For each leaf folder (no subfolders):
1. Orchestrator spawns Explorer agent with cartography skill
2. Explorer analyzes folder using cartography skill template
3. Explorer generates codemap.md body content
4. Helper script updates .codemap.json with hashes
3.3 - Parent Folders
Orchestrator: "All subfolders complete. Now mapping parents..."
For each parent folder:
1. Orchestrator spawns Explorer agent
2. Explorer reads subfolder codemaps to understand child purposes
3. Explorer synthesizes subfolder summaries into parent summary
4. Explorer documents parent's direct files
5. Helper script updates .codemap.json
Orchestrator: "✓ Codemap generation complete!
Summary:
- Folders mapped: 12
- Files analyzed: 87
- Codemaps generated: 12
Key findings:
- Main entry point: src/index.ts (orchestrates all agents)
- Agent logic: src/agents/ (6 agent configurations)
- Tool implementations: src/tools/ (background, LSP, skill, grep)
- Config management: src/config/schema.ts
Next steps:
- Review codemap.md at each folder level
- Ask specific questions about architecture or flows
- Use codemaps as context prep for future tasks"
User: "I made some changes. Update the codemaps."
Orchestrator: "Checking for changes..."
Orchestrator calls: cartography changes src --extensions ts
Response: {
folder: "src",
fileCount: 45,
folderHash: "abc123",
changedFiles: ["src/agents/orchestrator.ts"],
hasChanges: true
}
Orchestrator: "Only 1 file changed.

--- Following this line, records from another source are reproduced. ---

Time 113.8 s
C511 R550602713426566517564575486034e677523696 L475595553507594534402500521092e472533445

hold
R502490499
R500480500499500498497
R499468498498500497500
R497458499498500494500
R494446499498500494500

Re-mapping src folder..."
User: Generate codemaps for this codebase. Focus on the core architecture.
Orchestrator: I'll scan the codebase and generate hierarchical codemaps.
[Scanning...]
Found main directories:
- src/ (main source code)
- cli/ (CLI tools)
- tests/ (test files) [skipping]
I'll prioritize mapping src/ first. Let me start by scanning its structure...
[cartography tool call: scan src --extensions ts,tsx]

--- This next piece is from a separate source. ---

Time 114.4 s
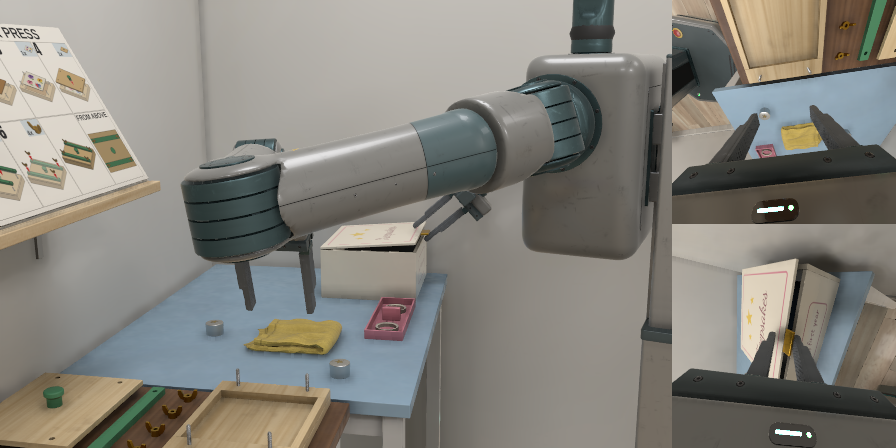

Found 89 TypeScript files in src/.
Analyzing structure:
- src/agents/ (6 agent configs)
- src/tools/ (background, LSP, skill tools)

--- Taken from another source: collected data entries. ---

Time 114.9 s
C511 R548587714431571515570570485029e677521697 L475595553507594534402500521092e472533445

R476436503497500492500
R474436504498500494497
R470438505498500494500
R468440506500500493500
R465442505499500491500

- src/config/ (schema and config parsing)
- src/utils/ (utilities)
I'll map this bottom-up, starting with leaf folders and working up to the root.
[Spawning Explorers for leaf folders...]
✓ src/agents/ codemap.md generated
✓ src/tools/lsp/ codemap.md generated
✓ src/tools/skill/ codemap.md generated
✓ src/config/ codemap.md generated
✓ src/utils/ codemap.md generated
Now mapping parent folders...
✓ src/tools/ codemap.md generated
✓ src/ codemap.md generated
Codemap generation complete! Here's the architecture overview:
**Main Entry Point**: src/index.ts
- Plugin initialization and tool registration
- Agent configuration setup
**Agent Layer**: src/agents/
- 6 specialized agents (orchestrator, explorer, oracle, librarian, designer, fixer)
- Each with specific capabilities and model mappings
**Tools Layer**: src/tools/
- Background task management
- LSP integration (definition, references, diagnostics)
- Skill system
- Code search (grep, ast-grep)
**Configuration**: src/config/
- Schema definitions
- TMux integration
- Preset management
You can now:
1. Review codemap.md in any folder for detailed documentation
2. Ask me specific questions about architecture
3. Use these codemaps as context for development tasks
When the user makes changes:
User: I refactored the orchestrator agent. Update the codemaps.
Orchestrator: Checking what changed...
[cartography tool call: update src/agents --extensions ts]
Response: {
updated: true,
changedFiles: ["src/agents/orchestrator.ts"]
}
Orchestrator: I see src/agents/orchestrator.ts changed. I'll re-analyze just this folder.
[Spawning Explorer for src/agents/]
Explorer: Updated codemap.md for src/agents/
- Re-analyzed orchestrator.ts
- Updated purpose, exports, dependencies, flows
- Parent folder (src/) summary still valid (no other major changes)
✓ Codemap updated! The orchestrator now uses the new background task system.